A greater barrier lies in rebuilding the trust layer that traditional payment companies have spent decades establishing. Olivia Chow, director at Zero Knowledge Consulting and consultant to payment companies, stated: "Visa and Mastercard are best at making the rules: all the unhappy paths, who is responsible when and where, and what are the demands for participants to obtain protection on their networks. Stablecoins still need to figure out how to build an equivalent layer: managing fraud, managing risk, and determining what to do when an ordinary person, who is not just saying 'I care more about self-custody, I’m willing to take risks,' faces misfortune. Until that happens, you won’t see mainstream adoption."
Moreover, as card networks are already striving to support agent transactions, Chow believes that the threat of AI commerce to their business may be less pronounced than the expansion it brings. "If they take the right approach, this will not eat away at what they are currently doing. If there is any impact, it will enhance their power and solidify their control over the market, because now they are not just payment processors, they are also at the discovery end."
But payments are just part of the story. As more and more traditional assets migrate to blockchain—early examples include BlackRock's $2 billion Treasury fund BUIDL and Franklin Templeton's $1 billion government money fund FOBXX—a cornerstone of a new type of portfolio management is quietly positioning itself. After all, stock indices are simply a bundle of assets based on rules. Once stocks, bonds, and funds exist in tokenized form, it is not hard to imagine AI agents not only making payments but also holding assets, rebalancing portfolios, and transferring funds across various markets without ever having to touch traditional brokerage accounts.
This prospect coincides with one of the largest wealth transfers in history. Over the next two decades, about $84 trillion of wealth is expected to be passed down from the baby boomer generation to their heirs—many of whom are investors who grew up with Robinhood, already own cryptocurrency wallets, and are eager to bet on everything from elections to where Taylor Swift and Travis Kelce might get married.

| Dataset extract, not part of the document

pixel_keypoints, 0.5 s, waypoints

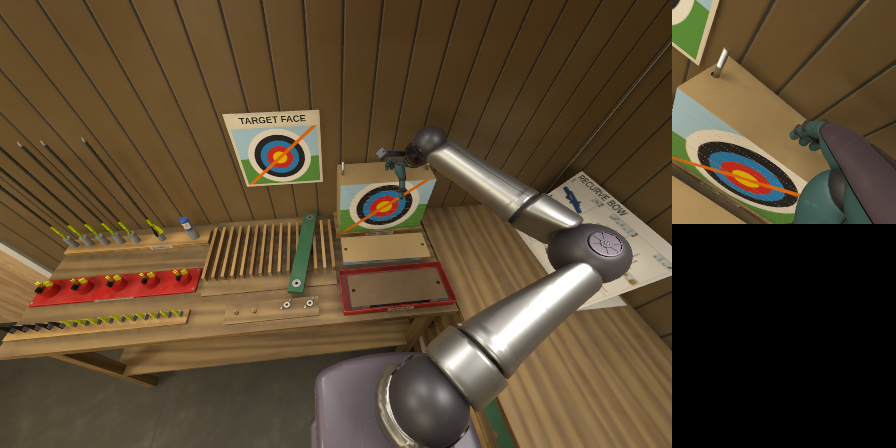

Meanwhile, the consulting business itself is also facing an aging demographic. There are about 330,000 financial advisors in the United States, with an average age of 56. According to Cerulli Associates, nearly 40% of them are expected to retire in the next decade, which will leave a huge gap in the management of everyday investor funds.
Cryptocurrency companies are already positioning themselves for this possibility. On Tuesday, MoonPay, reported to be negotiating with the parent company of the New York Stock Exchange to raise new funds at a $5 billion valuation, launched an "Open Wallet Standard" to help AI agents manage funds and execute transactions across multiple blockchains.
"I don’t think this will be like other cryptocurrency hype cycles," said Joseph Chalom, CEO of Sharplink, an Ethereum asset management company and former head of digital assets strategy at BlackRock. He believes that cryptocurrency innovations (including stablecoins, tokenized assets, and ubiquitous wallet infrastructure), combined with AI that understands user preferences and goals, along with intergenerational wealth transfer, will create an incredibly powerful force. "Once investors see what they missed, I think it will be hard for them to go back."